CR prepress abstract  -  DOI:

Multi-scale structure of tropical rainfall response to SST fluctuations

Miguel Nogueira*


ABSTRACT: The sensitivity of tropical rainfall to sea surface temperature (SST) fluctuations was investigated using a multi-scale analysis framework, covering time-scales between a few days and one decade. The analysis includes an inter-comparison between a satellite-based observational dataset, and two twentieth-century GCM-based products: ERA-20CM ensemble of atmospheric simulations, and ERA-20C reanalysis. The results provide robust evidence for the physical linear response of regional rainfall to SST fluctuations at multi-year time-scales.
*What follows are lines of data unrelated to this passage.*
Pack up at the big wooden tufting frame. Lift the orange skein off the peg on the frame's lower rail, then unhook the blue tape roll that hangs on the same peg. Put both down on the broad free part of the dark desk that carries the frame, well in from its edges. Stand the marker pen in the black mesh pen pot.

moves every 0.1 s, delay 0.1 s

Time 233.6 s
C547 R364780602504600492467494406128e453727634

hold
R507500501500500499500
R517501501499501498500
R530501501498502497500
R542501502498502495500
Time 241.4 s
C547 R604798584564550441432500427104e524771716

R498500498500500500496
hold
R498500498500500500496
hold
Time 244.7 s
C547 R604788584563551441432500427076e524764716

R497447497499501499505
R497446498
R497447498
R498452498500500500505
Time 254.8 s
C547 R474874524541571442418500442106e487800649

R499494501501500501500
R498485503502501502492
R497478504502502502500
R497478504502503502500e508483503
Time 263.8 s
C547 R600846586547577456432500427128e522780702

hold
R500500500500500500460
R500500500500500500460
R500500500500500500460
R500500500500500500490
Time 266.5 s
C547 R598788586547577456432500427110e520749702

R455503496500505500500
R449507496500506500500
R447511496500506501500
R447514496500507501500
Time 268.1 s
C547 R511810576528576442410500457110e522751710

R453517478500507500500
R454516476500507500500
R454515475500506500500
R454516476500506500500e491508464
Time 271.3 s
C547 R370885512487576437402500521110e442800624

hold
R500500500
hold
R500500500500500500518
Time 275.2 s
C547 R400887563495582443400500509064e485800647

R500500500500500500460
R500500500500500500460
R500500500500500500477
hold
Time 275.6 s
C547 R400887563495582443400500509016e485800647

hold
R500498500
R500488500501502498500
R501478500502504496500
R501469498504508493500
Indeed, all datasets showed tight correlations between rainfall and local SST, Niño-3.4 index, and local surface downwelling longwave radiation (DLR) over wide tropical regions. Additionally, the rainfall-DLR correlation held under a clear-sky approximation. These three correlations are tightly related since Niño-3.4 index and clear-sky DLR can be computed from SST alone. The latter requires a robust correlation between local precipitable water vapour (W) and SST (i.e. Clausius-Clapeyron relationship), which was confirmed at multi-year scales over large portions of the tropics. All datasets also showed a robust transition in all these correlations at faster time-scales (below ~1-year), suggesting a change in the physical mechanisms controlling rainfall (and W) variability. Based on the linear sensitivities, three simplified models were proposed to reconstruct 3-yearly tropical rainfall time-series at 5º-resolution, forced only by ERA-20CM’s prescribed SST fields. The simplified linear response models were shown to reproduce observations with similar accuracy to GCM-based products, despite having a (easily correctable) systematic bias. The good agreement between all datasets, including the simplified model, provides confidence to the representation of the tropical rainfall response to SST fluctuations in GCM-based and satellite-based products, at least at multi-year time-scales.